Part of this mission includes establishing the Evangelical Lutheran Church Africa Mission in South Sudan. With the assistance of local partners, including ELCA congregations that are Sudanese, the Episcopal Church of South Sudan and Sudan, and the South Sudan Council of Churches, the ELCA is seeking more than $1.2 million to enable this work.

Last November the partners broke ground on a Lutheran center and clinic in Juba, the nation’s capital. The center is situated near Juba’s Hai Referendum area, which lacks basic health and education services, making it difficult for people who are displaced to improve their lives, said Rafael Malpica Padilla, executive director for ELCA Global Mission.

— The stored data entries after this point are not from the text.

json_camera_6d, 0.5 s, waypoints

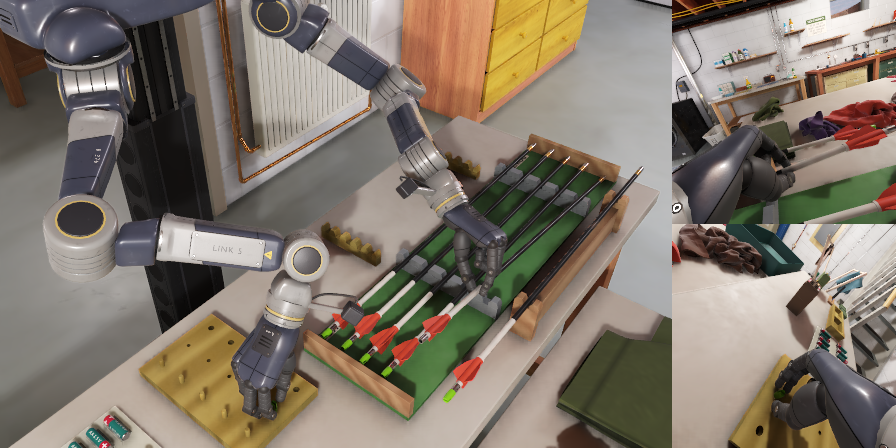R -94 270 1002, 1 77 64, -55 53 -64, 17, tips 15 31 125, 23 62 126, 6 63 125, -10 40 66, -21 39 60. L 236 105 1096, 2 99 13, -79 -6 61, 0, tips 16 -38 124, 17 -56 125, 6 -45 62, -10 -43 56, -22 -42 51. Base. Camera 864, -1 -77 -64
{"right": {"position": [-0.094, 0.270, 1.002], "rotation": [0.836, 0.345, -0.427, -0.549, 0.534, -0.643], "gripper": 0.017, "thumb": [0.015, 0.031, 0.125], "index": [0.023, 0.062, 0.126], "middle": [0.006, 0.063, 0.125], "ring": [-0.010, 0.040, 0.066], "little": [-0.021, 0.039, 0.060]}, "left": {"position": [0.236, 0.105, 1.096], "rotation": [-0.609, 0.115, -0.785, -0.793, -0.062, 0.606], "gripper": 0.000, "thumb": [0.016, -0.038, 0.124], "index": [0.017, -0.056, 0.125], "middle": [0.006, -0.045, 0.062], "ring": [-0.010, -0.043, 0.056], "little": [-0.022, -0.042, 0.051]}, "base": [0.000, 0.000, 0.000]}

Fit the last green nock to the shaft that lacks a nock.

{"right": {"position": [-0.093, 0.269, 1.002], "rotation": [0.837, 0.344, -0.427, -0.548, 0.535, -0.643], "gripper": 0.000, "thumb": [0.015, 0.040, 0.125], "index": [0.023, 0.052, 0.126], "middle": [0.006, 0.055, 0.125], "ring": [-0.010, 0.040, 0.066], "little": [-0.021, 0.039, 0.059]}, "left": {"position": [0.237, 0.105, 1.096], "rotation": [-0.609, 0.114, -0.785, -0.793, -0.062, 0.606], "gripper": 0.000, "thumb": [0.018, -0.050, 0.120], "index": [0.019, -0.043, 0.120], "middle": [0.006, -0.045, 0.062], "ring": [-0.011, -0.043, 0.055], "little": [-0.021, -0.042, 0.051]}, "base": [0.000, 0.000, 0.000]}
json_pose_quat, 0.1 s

“It is precisely in that community that we are planting a center to provide these opportunities,” he said. “This center will be a place of encounter for a community that has experienced the horrors of war; a place of hope for the next generation of leaders; an instrument through which we will touch people’s lives; and where the good news of the gospel will be proclaimed.”

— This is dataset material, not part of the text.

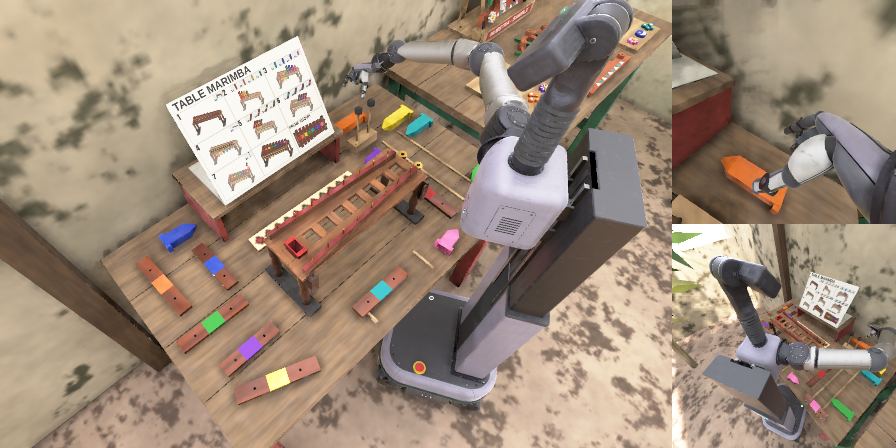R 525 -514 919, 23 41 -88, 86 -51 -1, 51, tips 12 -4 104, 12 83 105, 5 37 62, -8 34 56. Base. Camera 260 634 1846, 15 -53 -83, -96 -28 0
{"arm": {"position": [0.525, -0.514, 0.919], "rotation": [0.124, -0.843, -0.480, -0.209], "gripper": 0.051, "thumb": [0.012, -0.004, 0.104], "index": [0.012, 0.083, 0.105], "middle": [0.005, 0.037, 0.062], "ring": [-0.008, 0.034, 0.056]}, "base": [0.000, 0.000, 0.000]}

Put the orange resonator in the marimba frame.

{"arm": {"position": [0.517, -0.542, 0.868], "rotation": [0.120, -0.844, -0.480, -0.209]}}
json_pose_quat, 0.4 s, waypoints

The center will offer courses, including English language lessons and computer training. This will be the first formal education for many South Sudanese adults. “Most of them were in the war and couldn’t get an education,” said Mawien Ariik, an ELCA pastor who coordinates outreach for the new church. “This time is about catching up so they can learn, they can operate a computer and they will know how to write their names. This time is hope for them — we are giving them what they couldn’t get when they were young.”

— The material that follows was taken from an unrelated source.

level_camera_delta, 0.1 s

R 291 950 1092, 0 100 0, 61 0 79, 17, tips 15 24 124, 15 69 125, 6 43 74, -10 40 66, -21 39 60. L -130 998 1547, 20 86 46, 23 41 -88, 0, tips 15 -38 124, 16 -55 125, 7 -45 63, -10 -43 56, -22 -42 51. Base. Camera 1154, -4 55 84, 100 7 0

ANDREW STEELE/ELCA Ariik shows Mark Jacobson (left), an ELCA missionary, and Atem the future site of the Lutheran center and clinic. The center is situated in an area that lacks basic health and education services.

ANDREW STEELE/ELCA
Ariik shows Mark Jacobson (left), an ELCA missionary, and Atem the future site of the Lutheran center and clinic. The center is situated in an area that lacks basic health and education services.

A call for unity

Joining Ariik at the church’s frontlines is Wal Reat, an ELCA pastor serving in refugee camps in South Sudan and its bordering countries. Both are South Sudanese natives who sought asylum in the U.S. during the war and eventually became ELCA pastors. What’s more, they come from feuding tribes. Together they hope to grow the Lutheran church and bring healing to their country.

“The church is calling for the unity of the tribes in South Sudan to be one in Christ, but it is tough for those who are really wounded to convince them to accept others,” Ariik said. “The message that the church is conveying is that they are all children of God and we are supposed to remain as one. It is not bad to have different tribes, but to love others as one body of Christ — it is a big challenge for us to convey that.”

While the new church is gaining momentum, it has a long road ahead. Continued violence has delayed plans to build a second Lutheran center in a city near the Ethiopian border. Ariik and Reat cite tribalism as the church’s biggest challenge.

“The South Sudanese are happy now that there is a church being built in Juba,” Reat said. “Juba is our center; all tribes are in Juba. We don’t have peace right now, but peace will come. This tribalism will go away. All of the people will come together.”

Hope is a common thread connecting and motivating these leaders in South Sudan. Amid conflict, violence and poverty, they are growing the Lutheran church, spreading the message of God’s love and bringing hope for a peaceful future.

“[In the U.S.] there’s a season when … the trees lose their leaves, but it doesn’t mean that they’re dead,” Ariik said. “For those who believe our congregations are dying, they are not dying; they may come back to grow again, so there should be a hope for that. Like in Africa now — the Lutheran church is growing here.”

Alix Matzke

Matzke is marketing manager for Always Being Made New: The Campaign for the ELCA.